Baroque art favored dramatic scale, religious themes, and deep colors. Rococo shifted toward intimate settings, pastel palettes, and playful subjects like courtship and mythology. Baroque filled cathedrals. Rococo decorated private salons.
What are the main characteristics of Rococo art?
Soft pastel colors, asymmetrical curved ornamentation, and themes of love and leisure. Shell motifs, gilded surfaces, and flowing S-curves appear throughout Rococo painting, sculpture, furniture, and architecture. The style prioritized sensory pleasure over moral instruction.
Why did Rococo fall out of favor?
Enlightenment critics like Denis Diderot attacked Rococo as morally empty. The French Revolution then dismantled the aristocratic culture that sustained it. Jacques-Louis David’s Neoclassical paintings, focused on civic virtue, became the new standard.
Where can you see Rococo art today?
The Wallace Collection in London holds Fragonard’s The Swing and major works by Boucher and Watteau.

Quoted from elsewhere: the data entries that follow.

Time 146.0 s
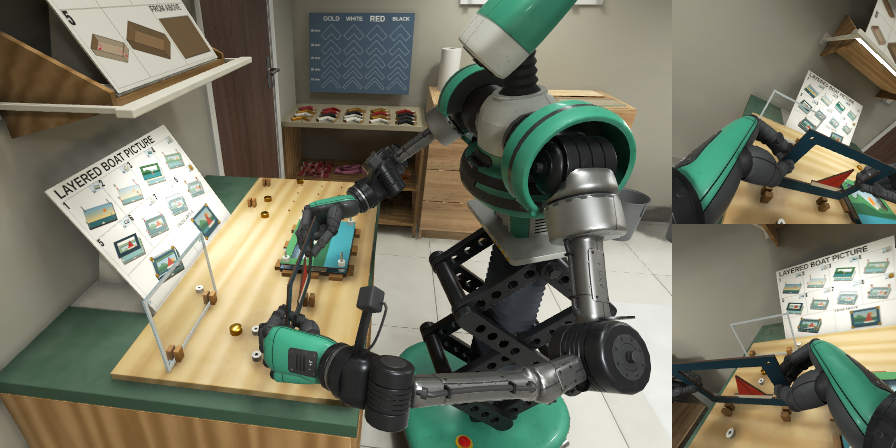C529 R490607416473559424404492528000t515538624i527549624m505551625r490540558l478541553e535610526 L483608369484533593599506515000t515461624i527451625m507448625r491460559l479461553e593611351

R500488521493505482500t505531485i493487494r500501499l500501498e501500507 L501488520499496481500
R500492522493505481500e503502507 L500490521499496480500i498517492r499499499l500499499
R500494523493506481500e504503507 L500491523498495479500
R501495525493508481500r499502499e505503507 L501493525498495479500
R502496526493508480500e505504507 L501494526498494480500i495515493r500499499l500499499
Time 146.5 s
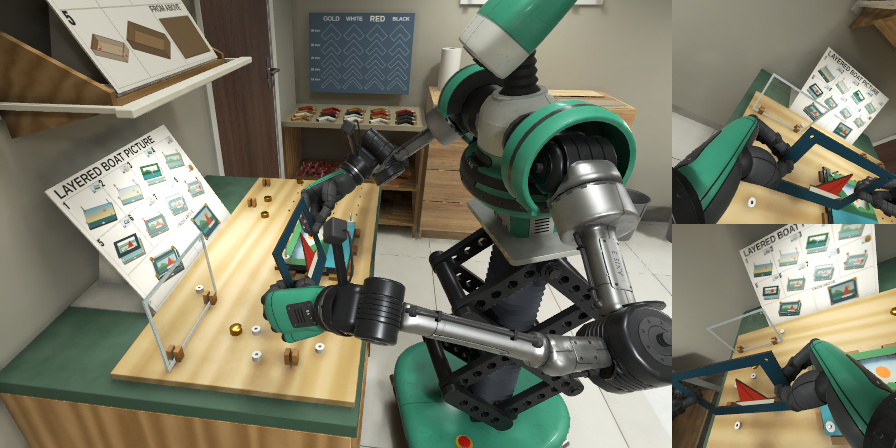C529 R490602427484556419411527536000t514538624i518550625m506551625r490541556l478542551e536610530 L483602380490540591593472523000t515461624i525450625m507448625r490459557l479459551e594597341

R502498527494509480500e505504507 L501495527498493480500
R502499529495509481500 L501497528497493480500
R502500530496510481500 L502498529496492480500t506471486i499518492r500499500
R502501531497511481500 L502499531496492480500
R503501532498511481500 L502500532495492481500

The Palace of Versailles, the Louvre, the Frick Collection in New York, and Bavaria’s Wieskirche are all key destinations.
Is Rococo art only about painting?
Not at all. Rococo was a total aesthetic system covering architecture, interior design, furniture, porcelain (Sevres and Meissen), sculpture, and textiles. Every element in a Rococo room was designed to work together as a single coordinated visual experience.

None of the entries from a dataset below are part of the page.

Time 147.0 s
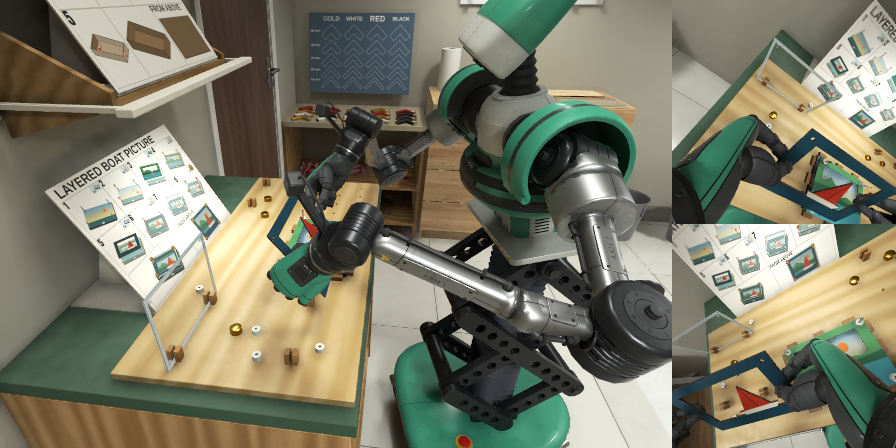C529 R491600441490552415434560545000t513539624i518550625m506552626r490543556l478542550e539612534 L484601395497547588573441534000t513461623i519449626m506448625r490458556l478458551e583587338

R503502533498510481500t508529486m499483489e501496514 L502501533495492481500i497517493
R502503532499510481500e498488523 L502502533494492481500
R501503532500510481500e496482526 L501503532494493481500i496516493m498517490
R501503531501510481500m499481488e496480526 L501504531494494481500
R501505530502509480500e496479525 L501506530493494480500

How does Rococo influence modern design?
Rococo’s organic curves directly shaped Art Nouveau. Today, its pastel palettes and ornamental details appear in fashion from brands like Chanel and Selkie. Contemporary artists like Flora Yukhnovich are building entire careers on Rococo references.
Is Rococo considered a serious art movement?
It was dismissed as frivolous for over a century. The Goncourt brothers helped rehabilitate it in the 1800s. Today, major museums and auction houses treat Rococo masters with the same respect given to Renaissance or Impressionist painters.
Conclusion
Understanding what is Rococo art means looking beyond the pastel surfaces and gilded frames. This was a movement that redefined how Europe thought about beauty, privacy, and the purpose of decorative objects during the 18th century.
From Watteau’s fetes galantes to Fragonard’s playful compositions, from Sevres porcelain to the curved interiors of Bavarian churches, Rococo touched every visual discipline. It shaped painting styles for half a century and left a mark on furniture, architecture, and sculpture that collectors still chase today.
The style fell hard after the French Revolution. Critics like Diderot called it empty. Neoclassicism buried it under Roman virtue and straight lines.
But Rococo keeps returning. Flora Yukhnovich sells million-dollar canvases built on Boucher’s visual language. Fashion runways from Chanel to Selkie pull from its silhouettes. Pinterest searches for Rococo-inspired aesthetics have surged by thousands of percent.
Three centuries later, the appetite for ornament, softness, and sensory pleasure hasn’t gone anywhere. Rococo proved that art made for delight has its own kind of staying power.